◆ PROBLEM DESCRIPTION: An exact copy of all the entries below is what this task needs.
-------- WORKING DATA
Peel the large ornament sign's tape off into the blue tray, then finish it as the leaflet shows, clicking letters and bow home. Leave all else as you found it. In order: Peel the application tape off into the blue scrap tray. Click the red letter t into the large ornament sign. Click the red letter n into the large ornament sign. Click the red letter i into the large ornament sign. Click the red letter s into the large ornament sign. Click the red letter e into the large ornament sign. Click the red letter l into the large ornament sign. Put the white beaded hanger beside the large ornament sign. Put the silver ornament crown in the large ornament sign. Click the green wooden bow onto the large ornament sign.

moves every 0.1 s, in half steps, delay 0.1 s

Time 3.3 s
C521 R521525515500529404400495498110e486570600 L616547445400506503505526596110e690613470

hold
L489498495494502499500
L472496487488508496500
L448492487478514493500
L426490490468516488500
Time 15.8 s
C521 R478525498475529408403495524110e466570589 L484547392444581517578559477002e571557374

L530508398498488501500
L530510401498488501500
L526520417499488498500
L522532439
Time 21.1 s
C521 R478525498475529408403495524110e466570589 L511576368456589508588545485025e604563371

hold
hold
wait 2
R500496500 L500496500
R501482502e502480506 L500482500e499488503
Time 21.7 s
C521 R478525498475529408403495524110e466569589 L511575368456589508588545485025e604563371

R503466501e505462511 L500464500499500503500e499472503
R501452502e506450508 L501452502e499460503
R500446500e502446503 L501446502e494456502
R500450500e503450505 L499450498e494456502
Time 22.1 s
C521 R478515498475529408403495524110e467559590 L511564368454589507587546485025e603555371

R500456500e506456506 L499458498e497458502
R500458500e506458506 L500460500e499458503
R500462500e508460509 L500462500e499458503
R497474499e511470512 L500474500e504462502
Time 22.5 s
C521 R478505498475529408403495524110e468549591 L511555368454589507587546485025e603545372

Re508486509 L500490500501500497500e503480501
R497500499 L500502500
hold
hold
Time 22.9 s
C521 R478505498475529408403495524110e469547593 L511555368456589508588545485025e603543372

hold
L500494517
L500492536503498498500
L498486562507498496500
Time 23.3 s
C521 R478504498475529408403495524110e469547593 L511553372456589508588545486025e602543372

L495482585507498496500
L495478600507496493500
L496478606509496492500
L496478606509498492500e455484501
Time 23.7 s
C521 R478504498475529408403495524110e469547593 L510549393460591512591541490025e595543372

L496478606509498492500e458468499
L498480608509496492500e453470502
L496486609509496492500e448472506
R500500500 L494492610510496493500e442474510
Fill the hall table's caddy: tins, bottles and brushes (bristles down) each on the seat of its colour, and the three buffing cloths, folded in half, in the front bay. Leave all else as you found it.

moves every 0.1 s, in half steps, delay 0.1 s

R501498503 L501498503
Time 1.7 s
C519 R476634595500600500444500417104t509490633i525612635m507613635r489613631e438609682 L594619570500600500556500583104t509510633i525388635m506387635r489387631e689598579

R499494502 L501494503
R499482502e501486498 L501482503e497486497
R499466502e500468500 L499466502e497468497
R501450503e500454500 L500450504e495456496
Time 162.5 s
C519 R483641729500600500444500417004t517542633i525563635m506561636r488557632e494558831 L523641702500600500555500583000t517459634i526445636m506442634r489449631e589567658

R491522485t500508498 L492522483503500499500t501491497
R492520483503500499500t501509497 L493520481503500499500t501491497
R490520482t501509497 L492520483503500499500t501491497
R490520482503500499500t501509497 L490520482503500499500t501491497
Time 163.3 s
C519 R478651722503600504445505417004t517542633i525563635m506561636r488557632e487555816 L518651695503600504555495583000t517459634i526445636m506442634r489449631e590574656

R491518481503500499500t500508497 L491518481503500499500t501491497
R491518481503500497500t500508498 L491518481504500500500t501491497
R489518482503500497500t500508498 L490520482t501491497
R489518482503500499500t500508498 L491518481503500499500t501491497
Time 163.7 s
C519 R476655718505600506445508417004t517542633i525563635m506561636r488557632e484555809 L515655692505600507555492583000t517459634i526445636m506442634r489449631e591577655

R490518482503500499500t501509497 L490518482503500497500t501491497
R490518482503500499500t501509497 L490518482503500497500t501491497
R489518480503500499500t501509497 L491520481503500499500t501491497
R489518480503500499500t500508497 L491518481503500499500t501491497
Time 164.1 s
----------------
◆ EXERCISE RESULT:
Peel the large ornament sign's tape off into the blue tray, then finish it as the leaflet shows, clicking letters and bow home. Leave all else as you found it. In order: Peel the application tape off into the blue scrap tray. Click the red letter t into the large ornament sign. Click the red letter n into the large ornament sign. Click the red letter i into the large ornament sign. Click the red letter s into the large ornament sign. Click the red letter e into the large ornament sign. Click the red letter l into the large ornament sign. Put the white beaded hanger beside the large ornament sign. Put the silver ornament crown in the large ornament sign. Click the green wooden bow onto the large ornament sign.

moves every 0.1 s, in half steps, delay 0.1 s

Time 3.3 s
C521 R521525515500529404400495498110e486570600 L616547445400506503505526596110e690613470

hold
L489498495494502499500
L472496487488508496500
L448492487478514493500
L426490490468516488500
Time 15.8 s
C521 R478525498475529408403495524110e466570589 L484547392444581517578559477002e571557374

L530508398498488501500
L530510401498488501500
L526520417499488498500
L522532439
Time 21.1 s
C521 R478525498475529408403495524110e466570589 L511576368456589508588545485025e604563371

hold
hold
wait 2
R500496500 L500496500
R501482502e502480506 L500482500e499488503
Time 21.7 s
C521 R478525498475529408403495524110e466569589 L511575368456589508588545485025e604563371

R503466501e505462511 L500464500499500503500e499472503
R501452502e506450508 L501452502e499460503
R500446500e502446503 L501446502e494456502
R500450500e503450505 L499450498e494456502
Time 22.1 s
C521 R478515498475529408403495524110e467559590 L511564368454589507587546485025e603555371

R500456500e506456506 L499458498e497458502
R500458500e506458506 L500460500e499458503
R500462500e508460509 L500462500e499458503
R497474499e511470512 L500474500e504462502
Time 22.5 s
C521 R478505498475529408403495524110e468549591 L511555368454589507587546485025e603545372

Re508486509 L500490500501500497500e503480501
R497500499 L500502500
hold
hold
Time 22.9 s
C521 R478505498475529408403495524110e469547593 L511555368456589508588545485025e603543372

hold
L500494517
L500492536503498498500
L498486562507498496500
Time 23.3 s
C521 R478504498475529408403495524110e469547593 L511553372456589508588545486025e602543372

L495482585507498496500
L495478600507496493500
L496478606509496492500
L496478606509498492500e455484501
Time 23.7 s
C521 R478504498475529408403495524110e469547593 L510549393460591512591541490025e595543372

L496478606509498492500e458468499
L498480608509496492500e453470502
L496486609509496492500e448472506
R500500500 L494492610510496493500e442474510
Fill the hall table's caddy: tins, bottles and brushes (bristles down) each on the seat of its colour, and the three buffing cloths, folded in half, in the front bay. Leave all else as you found it.

moves every 0.1 s, in half steps, delay 0.1 s

R501498503 L501498503
Time 1.7 s
C519 R476634595500600500444500417104t509490633i525612635m507613635r489613631e438609682 L594619570500600500556500583104t509510633i525388635m506387635r489387631e689598579

R499494502 L501494503
R499482502e501486498 L501482503e497486497
R499466502e500468500 L499466502e497468497
R501450503e500454500 L500450504e495456496
Time 162.5 s
C519 R483641729500600500444500417004t517542633i525563635m506561636r488557632e494558831 L523641702500600500555500583000t517459634i526445636m506442634r489449631e589567658

R491522485t500508498 L492522483503500499500t501491497
R492520483503500499500t501509497 L493520481503500499500t501491497
R490520482t501509497 L492520483503500499500t501491497
R490520482503500499500t501509497 L490520482503500499500t501491497
Time 163.3 s
C519 R478651722503600504445505417004t517542633i525563635m506561636r488557632e487555816 L518651695503600504555495583000t517459634i526445636m506442634r489449631e590574656

R491518481503500499500t500508497 L491518481503500499500t501491497
R491518481503500497500t500508498 L491518481504500500500t501491497
R489518482503500497500t500508498 L490520482t501491497
R489518482503500499500t500508498 L491518481503500499500t501491497
Time 163.7 s
C519 R476655718505600506445508417004t517542633i525563635m506561636r488557632e484555809 L515655692505600507555492583000t517459634i526445636m506442634r489449631e591577655

R490518482503500499500t501509497 L490518482503500497500t501491497
R490518482503500499500t501509497 L490518482503500497500t501491497
R489518480503500499500t501509497 L491520481503500499500t501491497
R489518480503500499500t500508497 L491518481503500499500t501491497
Time 164.1 s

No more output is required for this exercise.